In the book scanning business, is this considered a typo?

In these days of Google's (NASDAQ GOOG) sky-high stock price (back within a whisker of $700 today) and ubiquitous presence in the high tech world, it's sometimes easy to fall into ascribing omniscient powers to the company. But they, like all others, are not beyond the occasional mis-step, however minor. Their Google Books (nee Google Print) program, has been quite controversial in the book publishing world, and has been something I've been following for some time, thinking it's a story worthy of a printer-industry-oriented "observations" one of these days.

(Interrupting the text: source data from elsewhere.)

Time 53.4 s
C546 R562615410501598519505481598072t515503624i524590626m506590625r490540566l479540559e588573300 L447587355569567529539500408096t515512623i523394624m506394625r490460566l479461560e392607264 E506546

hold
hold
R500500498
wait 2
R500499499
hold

Well, this is not that day, but the little snippet found at reddit.com this morning is worth noting, again, if only to remind us all of the old saying, "we all make mistakes". The whole link, to the photo and entire book entry, can be found at "Google must have been in a rush to digitise this book".

(Interesting footnote -- the Wikipedia entry for Google Books contains a very similar, but different, page sample from 2006.)

Comments

Jim Lyons said…
Here's the direct link to the "Hand Book" sample from Wikipedia.

http://books.google.com/books?id=nzz5O4B2ouMC&dq=National+Municipal+League+1914&ei=N_JXR53qMIKotgPPrqCdDg

TechCrunch has mention of this now too.